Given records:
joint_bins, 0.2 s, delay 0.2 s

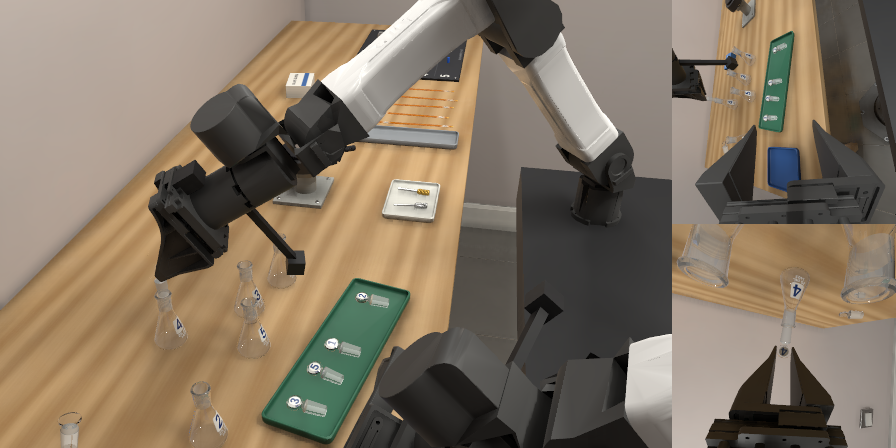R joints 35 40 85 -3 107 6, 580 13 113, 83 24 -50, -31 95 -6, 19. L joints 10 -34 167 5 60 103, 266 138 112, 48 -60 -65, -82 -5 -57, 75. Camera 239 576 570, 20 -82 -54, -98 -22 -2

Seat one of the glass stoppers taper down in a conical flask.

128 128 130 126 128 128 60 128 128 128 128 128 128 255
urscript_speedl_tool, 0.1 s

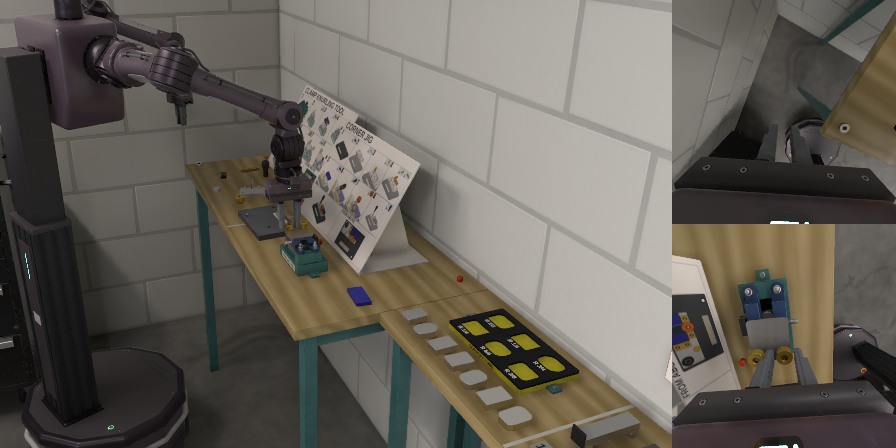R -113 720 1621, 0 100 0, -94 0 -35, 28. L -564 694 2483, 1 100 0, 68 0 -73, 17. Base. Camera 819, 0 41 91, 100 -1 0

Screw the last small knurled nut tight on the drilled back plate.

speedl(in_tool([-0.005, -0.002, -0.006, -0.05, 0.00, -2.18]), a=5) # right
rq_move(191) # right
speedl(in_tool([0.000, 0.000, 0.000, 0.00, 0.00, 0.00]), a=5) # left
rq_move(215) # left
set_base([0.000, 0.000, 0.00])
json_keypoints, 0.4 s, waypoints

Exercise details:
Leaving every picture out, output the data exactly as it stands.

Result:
joint_bins, 0.2 s, delay 0.2 s

R joints 35 40 85 -3 107 6, 580 13 113, 83 24 -50, -31 95 -6, 19. L joints 10 -34 167 5 60 103, 266 138 112, 48 -60 -65, -82 -5 -57, 75. Camera 239 576 570, 20 -82 -54, -98 -22 -2

Seat one of the glass stoppers taper down in a conical flask.

128 128 130 126 128 128 60 128 128 128 128 128 128 255
urscript_speedl_tool, 0.1 s

R -113 720 1621, 0 100 0, -94 0 -35, 28. L -564 694 2483, 1 100 0, 68 0 -73, 17. Base. Camera 819, 0 41 91, 100 -1 0

Screw the last small knurled nut tight on the drilled back plate.

speedl(in_tool([-0.005, -0.002, -0.006, -0.05, 0.00, -2.18]), a=5) # right
rq_move(191) # right
speedl(in_tool([0.000, 0.000, 0.000, 0.00, 0.00, 0.00]), a=5) # left
rq_move(215) # left
set_base([0.000, 0.000, 0.00])
json_keypoints, 0.4 s, waypoints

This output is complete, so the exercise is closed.